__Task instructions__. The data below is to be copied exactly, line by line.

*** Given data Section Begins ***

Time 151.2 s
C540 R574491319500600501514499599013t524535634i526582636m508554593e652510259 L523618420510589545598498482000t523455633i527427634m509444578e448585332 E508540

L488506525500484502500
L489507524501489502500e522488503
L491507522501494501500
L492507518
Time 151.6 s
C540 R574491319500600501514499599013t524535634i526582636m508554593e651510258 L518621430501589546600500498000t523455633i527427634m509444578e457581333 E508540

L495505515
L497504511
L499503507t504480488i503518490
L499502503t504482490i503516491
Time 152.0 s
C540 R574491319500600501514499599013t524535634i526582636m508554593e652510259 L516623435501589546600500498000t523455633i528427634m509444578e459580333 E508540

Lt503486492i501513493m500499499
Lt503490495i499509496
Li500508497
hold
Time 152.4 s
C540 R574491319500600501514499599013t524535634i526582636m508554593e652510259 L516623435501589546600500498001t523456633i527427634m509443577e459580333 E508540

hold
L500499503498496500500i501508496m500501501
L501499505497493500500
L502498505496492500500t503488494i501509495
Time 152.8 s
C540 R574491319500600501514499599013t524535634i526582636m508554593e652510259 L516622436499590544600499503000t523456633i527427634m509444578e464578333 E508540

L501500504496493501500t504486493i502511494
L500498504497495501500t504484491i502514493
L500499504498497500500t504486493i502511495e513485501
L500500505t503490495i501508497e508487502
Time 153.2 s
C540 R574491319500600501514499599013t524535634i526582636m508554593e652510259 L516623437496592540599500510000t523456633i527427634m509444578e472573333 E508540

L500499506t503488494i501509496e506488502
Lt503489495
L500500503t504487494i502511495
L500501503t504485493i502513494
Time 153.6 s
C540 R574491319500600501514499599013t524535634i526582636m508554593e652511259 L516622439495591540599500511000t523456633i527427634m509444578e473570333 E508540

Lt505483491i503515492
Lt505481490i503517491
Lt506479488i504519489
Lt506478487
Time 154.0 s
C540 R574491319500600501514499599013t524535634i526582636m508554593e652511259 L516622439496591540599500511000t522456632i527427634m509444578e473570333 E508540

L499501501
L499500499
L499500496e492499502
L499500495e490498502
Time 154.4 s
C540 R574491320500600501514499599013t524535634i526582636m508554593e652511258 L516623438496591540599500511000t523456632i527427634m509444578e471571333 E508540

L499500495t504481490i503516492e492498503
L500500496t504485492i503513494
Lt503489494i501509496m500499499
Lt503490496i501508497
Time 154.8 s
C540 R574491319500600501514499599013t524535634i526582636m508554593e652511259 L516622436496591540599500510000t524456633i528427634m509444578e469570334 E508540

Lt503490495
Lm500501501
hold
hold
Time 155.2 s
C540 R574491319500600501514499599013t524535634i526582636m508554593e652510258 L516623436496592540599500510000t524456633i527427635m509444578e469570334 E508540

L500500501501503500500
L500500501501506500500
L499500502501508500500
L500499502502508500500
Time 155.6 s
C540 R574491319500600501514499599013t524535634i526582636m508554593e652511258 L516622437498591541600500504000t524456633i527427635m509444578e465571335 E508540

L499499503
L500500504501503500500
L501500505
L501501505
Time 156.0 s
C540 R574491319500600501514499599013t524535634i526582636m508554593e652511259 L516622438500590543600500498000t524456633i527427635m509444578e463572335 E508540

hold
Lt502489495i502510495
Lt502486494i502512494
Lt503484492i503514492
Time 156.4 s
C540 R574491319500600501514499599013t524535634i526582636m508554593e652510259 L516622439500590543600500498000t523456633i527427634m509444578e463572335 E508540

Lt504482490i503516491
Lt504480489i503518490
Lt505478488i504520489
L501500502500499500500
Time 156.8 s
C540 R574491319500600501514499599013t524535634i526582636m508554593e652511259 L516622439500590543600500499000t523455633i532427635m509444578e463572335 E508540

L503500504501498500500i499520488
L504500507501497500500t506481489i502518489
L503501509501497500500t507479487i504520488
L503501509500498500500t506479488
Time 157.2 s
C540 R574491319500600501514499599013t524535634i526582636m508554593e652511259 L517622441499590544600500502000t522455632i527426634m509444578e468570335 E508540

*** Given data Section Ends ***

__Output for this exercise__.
Time 151.2 s
C540 R574491319500600501514499599013t524535634i526582636m508554593e652510259 L523618420510589545598498482000t523455633i527427634m509444578e448585332 E508540

L488506525500484502500
L489507524501489502500e522488503
L491507522501494501500
L492507518
Time 151.6 s
C540 R574491319500600501514499599013t524535634i526582636m508554593e651510258 L518621430501589546600500498000t523455633i527427634m509444578e457581333 E508540

L495505515
L497504511
L499503507t504480488i503518490
L499502503t504482490i503516491
Time 152.0 s
C540 R574491319500600501514499599013t524535634i526582636m508554593e652510259 L516623435501589546600500498000t523455633i528427634m509444578e459580333 E508540

Lt503486492i501513493m500499499
Lt503490495i499509496
Li500508497
hold
Time 152.4 s
C540 R574491319500600501514499599013t524535634i526582636m508554593e652510259 L516623435501589546600500498001t523456633i527427634m509443577e459580333 E508540

hold
L500499503498496500500i501508496m500501501
L501499505497493500500
L502498505496492500500t503488494i501509495
Time 152.8 s
C540 R574491319500600501514499599013t524535634i526582636m508554593e652510259 L516622436499590544600499503000t523456633i527427634m509444578e464578333 E508540

L501500504496493501500t504486493i502511494
L500498504497495501500t504484491i502514493
L500499504498497500500t504486493i502511495e513485501
L500500505t503490495i501508497e508487502
Time 153.2 s
C540 R574491319500600501514499599013t524535634i526582636m508554593e652510259 L516623437496592540599500510000t523456633i527427634m509444578e472573333 E508540

L500499506t503488494i501509496e506488502
Lt503489495
L500500503t504487494i502511495
L500501503t504485493i502513494
Time 153.6 s
C540 R574491319500600501514499599013t524535634i526582636m508554593e652511259 L516622439495591540599500511000t523456633i527427634m509444578e473570333 E508540

Lt505483491i503515492
Lt505481490i503517491
Lt506479488i504519489
Lt506478487
Time 154.0 s
C540 R574491319500600501514499599013t524535634i526582636m508554593e652511259 L516622439496591540599500511000t522456632i527427634m509444578e473570333 E508540

L499501501
L499500499
L499500496e492499502
L499500495e490498502
Time 154.4 s
C540 R574491320500600501514499599013t524535634i526582636m508554593e652511258 L516623438496591540599500511000t523456632i527427634m509444578e471571333 E508540

L499500495t504481490i503516492e492498503
L500500496t504485492i503513494
Lt503489494i501509496m500499499
Lt503490496i501508497
Time 154.8 s
C540 R574491319500600501514499599013t524535634i526582636m508554593e652511259 L516622436496591540599500510000t524456633i528427634m509444578e469570334 E508540

Lt503490495
Lm500501501
hold
hold
Time 155.2 s
C540 R574491319500600501514499599013t524535634i526582636m508554593e652510258 L516623436496592540599500510000t524456633i527427635m509444578e469570334 E508540

L500500501501503500500
L500500501501506500500
L499500502501508500500
L500499502502508500500
Time 155.6 s
C540 R574491319500600501514499599013t524535634i526582636m508554593e652511258 L516622437498591541600500504000t524456633i527427635m509444578e465571335 E508540

L499499503
L500500504501503500500
L501500505
L501501505
Time 156.0 s
C540 R574491319500600501514499599013t524535634i526582636m508554593e652511259 L516622438500590543600500498000t524456633i527427635m509444578e463572335 E508540

hold
Lt502489495i502510495
Lt502486494i502512494
Lt503484492i503514492
Time 156.4 s
C540 R574491319500600501514499599013t524535634i526582636m508554593e652510259 L516622439500590543600500498000t523456633i527427634m509444578e463572335 E508540

Lt504482490i503516491
Lt504480489i503518490
Lt505478488i504520489
L501500502500499500500
Time 156.8 s
C540 R574491319500600501514499599013t524535634i526582636m508554593e652511259 L516622439500590543600500499000t523455633i532427635m509444578e463572335 E508540

L503500504501498500500i499520488
L504500507501497500500t506481489i502518489
L503501509501497500500t507479487i504520488
L503501509500498500500t506479488
Time 157.2 s
C540 R574491319500600501514499599013t524535634i526582636m508554593e652511259 L517622441499590544600500502000t522455632i527426634m509444578e468570335 E508540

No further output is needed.